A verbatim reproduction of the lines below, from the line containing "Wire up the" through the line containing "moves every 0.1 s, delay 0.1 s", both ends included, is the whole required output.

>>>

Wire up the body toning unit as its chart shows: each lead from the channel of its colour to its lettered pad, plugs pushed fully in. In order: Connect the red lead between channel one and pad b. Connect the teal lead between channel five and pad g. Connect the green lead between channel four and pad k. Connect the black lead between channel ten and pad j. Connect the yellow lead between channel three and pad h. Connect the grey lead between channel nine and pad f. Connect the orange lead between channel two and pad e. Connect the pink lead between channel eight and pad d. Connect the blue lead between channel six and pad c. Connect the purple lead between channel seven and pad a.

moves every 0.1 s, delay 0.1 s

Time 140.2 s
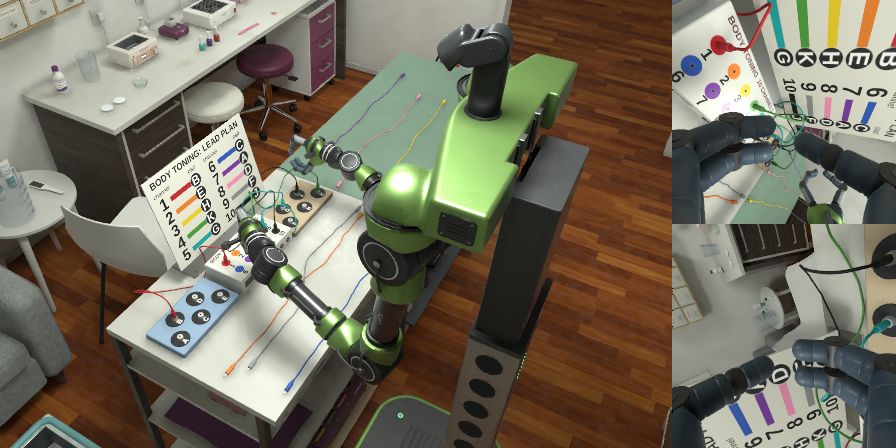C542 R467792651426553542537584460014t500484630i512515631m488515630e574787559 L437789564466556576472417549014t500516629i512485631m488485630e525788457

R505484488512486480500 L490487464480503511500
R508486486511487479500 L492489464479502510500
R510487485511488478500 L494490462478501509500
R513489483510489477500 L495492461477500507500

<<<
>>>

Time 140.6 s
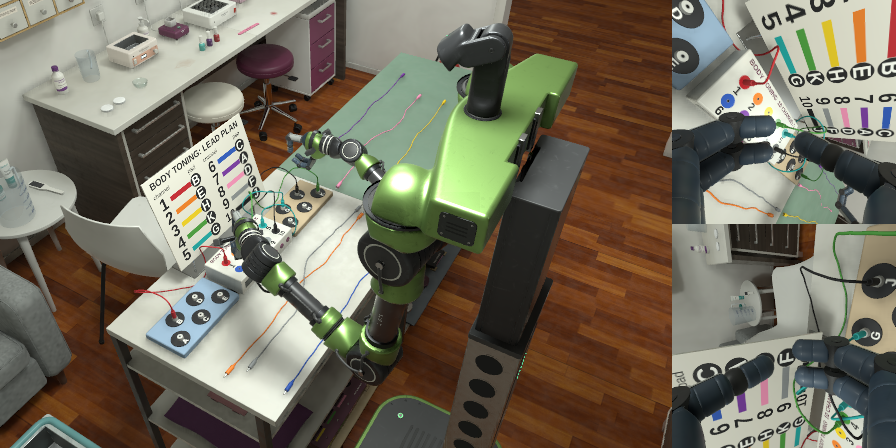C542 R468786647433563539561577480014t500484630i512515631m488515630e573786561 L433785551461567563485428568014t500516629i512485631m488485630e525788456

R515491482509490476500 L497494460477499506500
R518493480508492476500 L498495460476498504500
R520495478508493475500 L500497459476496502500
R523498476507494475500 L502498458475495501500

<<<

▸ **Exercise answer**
Wire up the body toning unit as its chart shows: each lead from the channel of its colour to its lettered pad, plugs pushed fully in. In order: Connect the red lead between channel one and pad b. Connect the teal lead between channel five and pad g. Connect the green lead between channel four and pad k. Connect the black lead between channel ten and pad j. Connect the yellow lead between channel three and pad h. Connect the grey lead between channel nine and pad f. Connect the orange lead between channel two and pad e. Connect the pink lead between channel eight and pad d. Connect the blue lead between channel six and pad c. Connect the purple lead between channel seven and pad a.

moves every 0.1 s, delay 0.1 s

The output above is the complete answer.